Stratten's tour ended in her hometown of Vancouver, where she decided to spend some time with her family.  Snider went there to see her however, and quite curiously, convinced her to make a few personal appearances at area nightclubs, for which he pocketed all of the proceeds.  Back in Los Angeles, Snider later sold all of her Playboy prizes, except for the $26,000 Jaguar that he kept for himself.

Principal photography for They All Laughed concluded in July, and Stratten returned to Los Angeles.  There, she moved in with Bogdanovich, a fact that did not sit well with Snider.  He hired a private detective to follow the two (which seems kinda pointless when you think about it).  Snider contacted his estranged wife on several occasions, convinced that he could win her back.  But Stratten had moved on.

Over the next few weeks, Snider made several attempts to buy a gun, something his Canadian citizenship prevented in Los Angeles.  He asked the private detective to buy one for him, but this man knew better.  Oddly, he never contacted the police to discuss his concerns.  Snider was ultimately successful in buying a used 12-gauge pump action shotgun via the classified ads.

On August 14, Stratten returned to Snider's house, as the two had arranged a meeting to discuss their separation.  She went to see him by herself, a mistake that would ultimately cost her her life.

Several hours later, Snider's roommate returned to the home, noticing Stratten's car in the driveway.  Upon entering the home, he found both of them dead, totally nude and covered in blood.  Police would later determine that Snider murdered Stratten within an hour of her entering the home, had sex with her lifeless corpse, then killed himself an hour later.  Upon hearing the news from Hugh Hefner, Bogdanovich had to be sedated.

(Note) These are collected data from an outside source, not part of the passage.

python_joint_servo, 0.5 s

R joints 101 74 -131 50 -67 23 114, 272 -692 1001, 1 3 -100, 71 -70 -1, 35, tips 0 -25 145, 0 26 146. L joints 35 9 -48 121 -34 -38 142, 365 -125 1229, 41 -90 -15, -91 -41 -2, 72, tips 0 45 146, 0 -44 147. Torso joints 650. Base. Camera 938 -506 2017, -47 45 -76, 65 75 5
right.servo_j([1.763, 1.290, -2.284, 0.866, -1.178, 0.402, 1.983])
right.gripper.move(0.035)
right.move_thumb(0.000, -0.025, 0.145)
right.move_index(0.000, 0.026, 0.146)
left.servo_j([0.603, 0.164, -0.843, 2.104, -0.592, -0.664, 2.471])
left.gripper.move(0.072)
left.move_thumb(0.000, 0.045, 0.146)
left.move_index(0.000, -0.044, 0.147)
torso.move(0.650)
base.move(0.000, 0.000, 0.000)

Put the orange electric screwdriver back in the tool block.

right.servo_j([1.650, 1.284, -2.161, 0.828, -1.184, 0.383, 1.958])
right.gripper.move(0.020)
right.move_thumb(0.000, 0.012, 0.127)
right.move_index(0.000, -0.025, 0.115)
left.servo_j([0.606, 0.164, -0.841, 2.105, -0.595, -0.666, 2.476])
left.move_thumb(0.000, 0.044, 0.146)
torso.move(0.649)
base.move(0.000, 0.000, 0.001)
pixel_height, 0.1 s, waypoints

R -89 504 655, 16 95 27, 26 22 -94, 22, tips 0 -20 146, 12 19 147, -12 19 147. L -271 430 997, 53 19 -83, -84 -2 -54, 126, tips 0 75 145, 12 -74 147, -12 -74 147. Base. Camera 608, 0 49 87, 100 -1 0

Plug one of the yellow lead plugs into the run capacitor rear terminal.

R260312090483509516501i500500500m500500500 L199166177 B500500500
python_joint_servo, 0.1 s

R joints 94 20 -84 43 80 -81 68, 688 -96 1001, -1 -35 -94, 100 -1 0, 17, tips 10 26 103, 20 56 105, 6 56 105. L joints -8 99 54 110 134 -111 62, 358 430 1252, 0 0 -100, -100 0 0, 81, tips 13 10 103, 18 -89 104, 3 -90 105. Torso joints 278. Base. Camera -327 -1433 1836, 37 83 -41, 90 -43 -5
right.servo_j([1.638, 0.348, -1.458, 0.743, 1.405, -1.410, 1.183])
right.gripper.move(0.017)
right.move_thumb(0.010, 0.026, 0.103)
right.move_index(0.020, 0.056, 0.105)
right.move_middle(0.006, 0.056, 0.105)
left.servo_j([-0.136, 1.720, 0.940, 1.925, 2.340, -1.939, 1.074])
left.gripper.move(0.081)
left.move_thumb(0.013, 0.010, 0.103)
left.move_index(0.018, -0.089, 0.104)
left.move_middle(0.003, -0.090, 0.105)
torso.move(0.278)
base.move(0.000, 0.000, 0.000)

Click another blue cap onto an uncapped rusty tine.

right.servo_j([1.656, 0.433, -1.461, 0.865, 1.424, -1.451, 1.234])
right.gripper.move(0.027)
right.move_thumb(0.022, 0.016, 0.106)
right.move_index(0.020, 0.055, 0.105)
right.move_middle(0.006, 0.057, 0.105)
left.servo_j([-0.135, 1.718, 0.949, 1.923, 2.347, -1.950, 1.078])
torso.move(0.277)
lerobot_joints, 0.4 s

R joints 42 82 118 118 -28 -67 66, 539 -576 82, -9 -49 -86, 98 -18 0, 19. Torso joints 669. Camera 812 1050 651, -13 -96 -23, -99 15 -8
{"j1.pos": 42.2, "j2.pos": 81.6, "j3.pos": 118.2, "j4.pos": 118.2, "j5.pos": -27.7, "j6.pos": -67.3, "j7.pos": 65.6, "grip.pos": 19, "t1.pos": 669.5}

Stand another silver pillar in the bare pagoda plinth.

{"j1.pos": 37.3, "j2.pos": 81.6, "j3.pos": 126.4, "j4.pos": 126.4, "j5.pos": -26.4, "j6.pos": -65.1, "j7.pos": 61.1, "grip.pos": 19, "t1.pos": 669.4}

Dorothy Stratten was laid to rest at Pierce Brothers Westwood Village in Los Angeles.  She is just a stone's throw away from both Hugh Hefner and Marilyn Monroe.

Rest in peace.


  • The inscription on Stratten's headstone is a quote from Ernest Hemingway's A Farewell to Arms.  It reads: "If people bring so much courage to this world the world has to kill them to break them.  So of course it kills them.  It kills the very good and the very gentle and the very brave impartially.  If you are none of these you can be sure that it will kill you too but there will be no special hurry.  We love you, D.R."  Coincidentally, Hemingway's granddaughter Mariel portrayed Stratten in in the 1983 Bob Fosse film Star 80.  For further insight into the quote, click here.

  • They All Laughed had a very limited release in 1981, with dismal results.  Bogdanovish believed in his film however, and personally financed a larger distribution four years later.  It was a box office disaster, largely seen as a Bogdanovich vanity project.  This decision ultimately bankrupted the director.

  • In 1985, Bogdanovich chronicled Stratten's life and career in his 1985 book The Killing of the Unicorn: Dorothy Stratten 1960-1980.  Pick up a copy from Amazon.  Ironically, Bogdanovich himself passed away as this blog post was being prepared.

  • Four months after Stratten passed, the band Prism released a tribute song entitled "Cover Girl."  Then in 1983, Bryan Adams released his own tribute song entitled "The Best Was Yet to Come."  "Californication," by the Red Hot Chili Peppers, also pays tribute to Stratten.  You can listen to all three songs on YouTube.

  • On her Playmate Data Sheet, Stratten stated her biggest turnoff was "jealous people."

  • Stratten appeared in the Buck Rogers episode "Cruise Ship to the Stars."  When you watch the episode, listen closely, as you'll never hear her real voice.  All of her lines were dubbed by another actress.

  • Stratten appeared on The Tonight Show with Johnny Carson to promote her Playmate of the Year issue.  You can watch that interview, and hear her real voice, on YouTube.

  • This blogger has visited the house where Stratten was murdered, located at 10881 West Clarkson Road in Rancho Park, Los Angeles.  The murder scene in Star 80 was filmed on location!